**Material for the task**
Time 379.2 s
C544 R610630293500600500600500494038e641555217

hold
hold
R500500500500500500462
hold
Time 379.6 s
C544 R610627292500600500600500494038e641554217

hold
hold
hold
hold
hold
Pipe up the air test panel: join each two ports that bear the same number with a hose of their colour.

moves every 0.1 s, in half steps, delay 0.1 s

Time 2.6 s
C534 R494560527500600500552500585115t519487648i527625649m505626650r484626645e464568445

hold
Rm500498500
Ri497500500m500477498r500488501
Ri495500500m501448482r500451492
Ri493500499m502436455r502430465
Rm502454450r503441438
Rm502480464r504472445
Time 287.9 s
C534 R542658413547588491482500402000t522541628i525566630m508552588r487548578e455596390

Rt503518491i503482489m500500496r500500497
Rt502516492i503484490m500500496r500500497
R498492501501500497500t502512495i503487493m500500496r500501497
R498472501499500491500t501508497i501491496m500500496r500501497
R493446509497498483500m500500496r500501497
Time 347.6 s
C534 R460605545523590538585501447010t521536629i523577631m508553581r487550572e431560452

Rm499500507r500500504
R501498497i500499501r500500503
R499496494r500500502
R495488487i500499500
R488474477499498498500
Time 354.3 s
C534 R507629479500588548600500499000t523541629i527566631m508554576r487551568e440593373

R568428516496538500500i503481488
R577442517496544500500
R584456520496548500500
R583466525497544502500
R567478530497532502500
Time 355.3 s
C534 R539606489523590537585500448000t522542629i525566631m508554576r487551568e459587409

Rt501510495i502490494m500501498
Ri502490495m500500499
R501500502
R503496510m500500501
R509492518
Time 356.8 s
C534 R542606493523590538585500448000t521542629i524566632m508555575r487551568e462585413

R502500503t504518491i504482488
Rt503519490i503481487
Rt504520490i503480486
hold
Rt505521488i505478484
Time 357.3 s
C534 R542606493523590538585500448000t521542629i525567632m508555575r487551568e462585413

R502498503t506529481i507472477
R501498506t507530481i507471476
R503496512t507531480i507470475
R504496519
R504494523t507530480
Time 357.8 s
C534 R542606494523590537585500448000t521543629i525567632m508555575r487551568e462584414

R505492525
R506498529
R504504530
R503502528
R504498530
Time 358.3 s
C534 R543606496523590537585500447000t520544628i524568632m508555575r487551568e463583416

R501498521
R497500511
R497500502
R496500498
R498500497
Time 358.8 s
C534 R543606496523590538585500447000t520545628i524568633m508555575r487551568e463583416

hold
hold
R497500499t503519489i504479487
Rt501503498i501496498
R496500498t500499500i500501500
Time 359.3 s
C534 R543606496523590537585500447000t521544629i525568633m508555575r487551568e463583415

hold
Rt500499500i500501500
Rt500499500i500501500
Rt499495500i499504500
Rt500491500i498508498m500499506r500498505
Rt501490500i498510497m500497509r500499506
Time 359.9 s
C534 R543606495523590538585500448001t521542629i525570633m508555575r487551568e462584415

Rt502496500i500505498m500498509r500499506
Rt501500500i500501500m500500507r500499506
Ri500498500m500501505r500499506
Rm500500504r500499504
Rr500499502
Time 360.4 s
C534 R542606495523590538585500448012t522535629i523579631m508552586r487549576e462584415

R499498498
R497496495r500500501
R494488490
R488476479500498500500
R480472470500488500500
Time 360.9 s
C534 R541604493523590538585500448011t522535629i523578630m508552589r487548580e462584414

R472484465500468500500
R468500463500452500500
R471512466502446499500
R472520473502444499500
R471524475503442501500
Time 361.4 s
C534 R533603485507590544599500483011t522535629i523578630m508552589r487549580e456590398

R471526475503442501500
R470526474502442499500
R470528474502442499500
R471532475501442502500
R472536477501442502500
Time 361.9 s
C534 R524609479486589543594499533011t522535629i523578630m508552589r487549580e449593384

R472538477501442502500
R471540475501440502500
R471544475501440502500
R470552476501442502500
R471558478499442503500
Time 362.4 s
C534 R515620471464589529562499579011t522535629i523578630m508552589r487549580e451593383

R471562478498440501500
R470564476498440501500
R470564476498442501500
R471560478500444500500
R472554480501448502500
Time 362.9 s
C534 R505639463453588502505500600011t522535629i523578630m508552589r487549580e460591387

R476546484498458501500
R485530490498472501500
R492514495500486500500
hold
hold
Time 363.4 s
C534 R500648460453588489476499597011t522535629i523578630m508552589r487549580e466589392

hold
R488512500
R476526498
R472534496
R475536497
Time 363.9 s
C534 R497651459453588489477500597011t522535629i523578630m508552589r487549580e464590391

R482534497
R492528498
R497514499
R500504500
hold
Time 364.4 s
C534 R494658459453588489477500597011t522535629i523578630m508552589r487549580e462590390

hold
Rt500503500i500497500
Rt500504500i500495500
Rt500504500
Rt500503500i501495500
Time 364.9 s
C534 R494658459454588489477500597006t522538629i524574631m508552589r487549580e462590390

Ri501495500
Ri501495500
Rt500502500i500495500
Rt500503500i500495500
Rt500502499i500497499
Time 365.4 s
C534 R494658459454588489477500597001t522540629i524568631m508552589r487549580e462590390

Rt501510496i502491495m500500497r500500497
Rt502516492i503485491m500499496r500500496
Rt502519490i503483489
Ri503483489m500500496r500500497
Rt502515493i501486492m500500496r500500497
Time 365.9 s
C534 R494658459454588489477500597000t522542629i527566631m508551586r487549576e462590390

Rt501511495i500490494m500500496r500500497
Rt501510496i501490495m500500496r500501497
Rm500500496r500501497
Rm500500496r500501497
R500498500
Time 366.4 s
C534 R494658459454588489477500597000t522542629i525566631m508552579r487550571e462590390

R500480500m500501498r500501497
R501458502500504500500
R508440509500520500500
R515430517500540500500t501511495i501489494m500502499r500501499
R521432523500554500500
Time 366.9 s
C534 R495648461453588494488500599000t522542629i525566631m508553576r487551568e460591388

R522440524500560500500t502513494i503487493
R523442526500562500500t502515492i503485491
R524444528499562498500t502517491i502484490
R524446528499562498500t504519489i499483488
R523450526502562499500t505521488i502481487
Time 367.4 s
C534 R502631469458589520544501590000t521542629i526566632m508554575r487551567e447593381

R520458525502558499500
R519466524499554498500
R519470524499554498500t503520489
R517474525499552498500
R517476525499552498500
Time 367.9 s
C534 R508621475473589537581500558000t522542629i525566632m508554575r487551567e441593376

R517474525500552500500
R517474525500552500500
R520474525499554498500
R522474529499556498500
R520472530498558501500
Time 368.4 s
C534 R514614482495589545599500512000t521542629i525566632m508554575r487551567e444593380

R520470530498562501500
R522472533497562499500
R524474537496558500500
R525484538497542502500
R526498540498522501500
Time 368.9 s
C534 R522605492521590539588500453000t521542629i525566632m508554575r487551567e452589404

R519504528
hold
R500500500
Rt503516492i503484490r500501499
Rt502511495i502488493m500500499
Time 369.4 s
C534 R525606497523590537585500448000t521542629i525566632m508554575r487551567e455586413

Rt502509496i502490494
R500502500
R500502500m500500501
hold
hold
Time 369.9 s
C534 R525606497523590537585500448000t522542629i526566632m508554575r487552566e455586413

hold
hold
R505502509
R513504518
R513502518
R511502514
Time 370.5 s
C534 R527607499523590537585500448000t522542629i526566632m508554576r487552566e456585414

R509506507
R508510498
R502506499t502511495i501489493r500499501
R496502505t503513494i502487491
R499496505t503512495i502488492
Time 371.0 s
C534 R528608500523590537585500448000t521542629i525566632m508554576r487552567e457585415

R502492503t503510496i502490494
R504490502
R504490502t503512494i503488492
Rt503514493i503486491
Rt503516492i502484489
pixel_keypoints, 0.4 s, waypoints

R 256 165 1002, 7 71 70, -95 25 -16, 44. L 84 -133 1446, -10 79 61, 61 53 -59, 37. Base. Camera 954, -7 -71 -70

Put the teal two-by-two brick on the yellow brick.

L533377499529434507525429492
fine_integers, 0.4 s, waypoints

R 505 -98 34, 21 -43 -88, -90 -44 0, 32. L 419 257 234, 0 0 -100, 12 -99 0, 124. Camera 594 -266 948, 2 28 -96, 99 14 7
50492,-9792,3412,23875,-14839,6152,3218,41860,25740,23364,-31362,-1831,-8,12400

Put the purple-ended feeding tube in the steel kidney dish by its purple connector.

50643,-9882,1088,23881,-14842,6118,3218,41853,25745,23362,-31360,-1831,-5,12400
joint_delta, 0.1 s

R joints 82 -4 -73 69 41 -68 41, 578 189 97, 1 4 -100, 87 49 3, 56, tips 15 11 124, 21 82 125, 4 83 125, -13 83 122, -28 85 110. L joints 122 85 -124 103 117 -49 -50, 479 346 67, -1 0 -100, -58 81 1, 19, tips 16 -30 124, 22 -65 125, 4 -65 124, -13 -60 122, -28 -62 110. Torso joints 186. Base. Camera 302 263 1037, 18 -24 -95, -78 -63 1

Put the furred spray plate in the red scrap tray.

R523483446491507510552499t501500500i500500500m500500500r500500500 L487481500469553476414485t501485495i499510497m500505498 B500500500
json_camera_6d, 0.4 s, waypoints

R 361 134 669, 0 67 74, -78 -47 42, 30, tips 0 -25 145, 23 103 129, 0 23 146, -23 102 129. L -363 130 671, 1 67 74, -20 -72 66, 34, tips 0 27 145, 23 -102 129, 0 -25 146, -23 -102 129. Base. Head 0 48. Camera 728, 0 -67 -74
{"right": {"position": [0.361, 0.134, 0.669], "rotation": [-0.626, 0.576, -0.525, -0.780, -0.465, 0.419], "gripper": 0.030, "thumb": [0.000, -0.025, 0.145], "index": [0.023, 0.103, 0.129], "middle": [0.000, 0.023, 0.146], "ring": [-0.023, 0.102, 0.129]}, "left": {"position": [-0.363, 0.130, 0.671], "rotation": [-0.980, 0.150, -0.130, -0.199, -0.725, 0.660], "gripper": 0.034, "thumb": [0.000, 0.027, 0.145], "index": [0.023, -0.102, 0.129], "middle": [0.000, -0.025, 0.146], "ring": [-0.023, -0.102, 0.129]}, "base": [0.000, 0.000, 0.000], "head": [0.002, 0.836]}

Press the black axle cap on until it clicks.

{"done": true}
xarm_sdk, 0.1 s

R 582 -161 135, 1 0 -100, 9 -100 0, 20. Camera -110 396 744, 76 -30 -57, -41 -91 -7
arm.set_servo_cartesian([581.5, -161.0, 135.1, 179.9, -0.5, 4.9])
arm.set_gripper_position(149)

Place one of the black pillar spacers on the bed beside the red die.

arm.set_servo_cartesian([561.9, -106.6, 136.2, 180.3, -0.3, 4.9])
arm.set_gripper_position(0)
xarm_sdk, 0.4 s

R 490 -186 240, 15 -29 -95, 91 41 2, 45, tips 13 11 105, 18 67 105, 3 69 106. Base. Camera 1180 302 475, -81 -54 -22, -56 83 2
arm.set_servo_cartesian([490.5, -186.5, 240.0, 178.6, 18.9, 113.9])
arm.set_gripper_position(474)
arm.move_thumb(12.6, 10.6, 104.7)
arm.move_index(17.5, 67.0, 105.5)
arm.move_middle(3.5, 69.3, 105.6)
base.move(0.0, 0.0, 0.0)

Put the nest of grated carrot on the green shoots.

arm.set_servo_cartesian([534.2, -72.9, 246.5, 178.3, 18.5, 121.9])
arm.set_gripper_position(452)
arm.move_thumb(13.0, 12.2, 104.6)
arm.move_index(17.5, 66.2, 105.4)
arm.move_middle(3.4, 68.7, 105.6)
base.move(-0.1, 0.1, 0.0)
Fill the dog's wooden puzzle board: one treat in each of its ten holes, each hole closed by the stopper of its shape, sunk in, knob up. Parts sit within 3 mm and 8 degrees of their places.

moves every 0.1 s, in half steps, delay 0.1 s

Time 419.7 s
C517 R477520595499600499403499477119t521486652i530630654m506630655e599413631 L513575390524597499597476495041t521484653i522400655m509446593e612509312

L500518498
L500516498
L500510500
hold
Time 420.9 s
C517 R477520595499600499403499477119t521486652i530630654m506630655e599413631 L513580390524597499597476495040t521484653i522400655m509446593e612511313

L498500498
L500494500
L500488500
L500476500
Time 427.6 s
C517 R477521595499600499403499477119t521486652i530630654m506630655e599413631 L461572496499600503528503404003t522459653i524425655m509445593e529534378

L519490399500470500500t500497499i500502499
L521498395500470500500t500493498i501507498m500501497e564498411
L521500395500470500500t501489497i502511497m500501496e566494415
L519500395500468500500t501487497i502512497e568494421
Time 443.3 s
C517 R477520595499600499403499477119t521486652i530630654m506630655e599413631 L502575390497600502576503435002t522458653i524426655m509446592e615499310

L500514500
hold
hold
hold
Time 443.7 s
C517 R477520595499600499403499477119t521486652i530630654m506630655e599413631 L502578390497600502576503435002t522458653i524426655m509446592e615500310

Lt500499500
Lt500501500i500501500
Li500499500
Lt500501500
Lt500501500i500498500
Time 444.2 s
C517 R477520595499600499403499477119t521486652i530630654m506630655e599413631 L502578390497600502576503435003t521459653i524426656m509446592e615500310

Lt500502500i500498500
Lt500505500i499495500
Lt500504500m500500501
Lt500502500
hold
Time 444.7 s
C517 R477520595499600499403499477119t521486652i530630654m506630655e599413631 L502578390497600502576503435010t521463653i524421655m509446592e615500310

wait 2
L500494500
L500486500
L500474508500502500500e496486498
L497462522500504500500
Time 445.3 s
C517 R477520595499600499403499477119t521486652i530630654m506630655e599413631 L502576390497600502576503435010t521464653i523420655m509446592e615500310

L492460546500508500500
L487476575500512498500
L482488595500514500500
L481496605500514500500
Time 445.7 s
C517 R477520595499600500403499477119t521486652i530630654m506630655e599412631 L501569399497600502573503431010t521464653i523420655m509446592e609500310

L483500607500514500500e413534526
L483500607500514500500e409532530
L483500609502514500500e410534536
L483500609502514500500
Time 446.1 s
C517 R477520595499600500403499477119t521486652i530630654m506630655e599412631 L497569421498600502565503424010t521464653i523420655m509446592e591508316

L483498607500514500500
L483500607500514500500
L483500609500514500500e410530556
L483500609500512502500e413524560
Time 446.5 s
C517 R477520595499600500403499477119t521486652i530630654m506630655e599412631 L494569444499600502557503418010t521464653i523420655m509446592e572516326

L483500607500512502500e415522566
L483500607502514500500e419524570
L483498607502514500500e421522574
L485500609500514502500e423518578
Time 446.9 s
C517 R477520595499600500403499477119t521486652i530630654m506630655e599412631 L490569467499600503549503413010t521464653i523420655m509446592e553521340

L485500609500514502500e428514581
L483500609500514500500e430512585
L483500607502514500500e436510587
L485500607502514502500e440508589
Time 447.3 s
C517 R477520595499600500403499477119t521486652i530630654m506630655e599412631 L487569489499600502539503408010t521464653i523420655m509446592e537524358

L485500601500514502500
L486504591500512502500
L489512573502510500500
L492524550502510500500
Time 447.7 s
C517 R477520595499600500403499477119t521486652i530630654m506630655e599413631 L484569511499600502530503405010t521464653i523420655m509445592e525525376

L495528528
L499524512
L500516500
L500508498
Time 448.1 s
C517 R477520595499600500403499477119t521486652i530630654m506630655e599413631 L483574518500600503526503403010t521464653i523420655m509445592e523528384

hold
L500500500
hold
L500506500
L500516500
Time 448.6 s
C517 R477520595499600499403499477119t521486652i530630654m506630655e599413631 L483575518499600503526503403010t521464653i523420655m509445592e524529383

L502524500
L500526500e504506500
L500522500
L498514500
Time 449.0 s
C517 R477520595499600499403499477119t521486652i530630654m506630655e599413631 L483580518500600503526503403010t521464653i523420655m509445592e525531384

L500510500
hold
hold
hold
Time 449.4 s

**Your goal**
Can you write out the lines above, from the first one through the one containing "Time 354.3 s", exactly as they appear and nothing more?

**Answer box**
Time 379.2 s
C544 R610630293500600500600500494038e641555217

hold
hold
R500500500500500500462
hold
Time 379.6 s
C544 R610627292500600500600500494038e641554217

hold
hold
hold
hold
hold
Pipe up the air test panel: join each two ports that bear the same number with a hose of their colour.

moves every 0.1 s, in half steps, delay 0.1 s

Time 2.6 s
C534 R494560527500600500552500585115t519487648i527625649m505626650r484626645e464568445

hold
Rm500498500
Ri497500500m500477498r500488501
Ri495500500m501448482r500451492
Ri493500499m502436455r502430465
Rm502454450r503441438
Rm502480464r504472445
Time 287.9 s
C534 R542658413547588491482500402000t522541628i525566630m508552588r487548578e455596390

Rt503518491i503482489m500500496r500500497
Rt502516492i503484490m500500496r500500497
R498492501501500497500t502512495i503487493m500500496r500501497
R498472501499500491500t501508497i501491496m500500496r500501497
R493446509497498483500m500500496r500501497
Time 347.6 s
C534 R460605545523590538585501447010t521536629i523577631m508553581r487550572e431560452

Rm499500507r500500504
R501498497i500499501r500500503
R499496494r500500502
R495488487i500499500
R488474477499498498500
Time 354.3 s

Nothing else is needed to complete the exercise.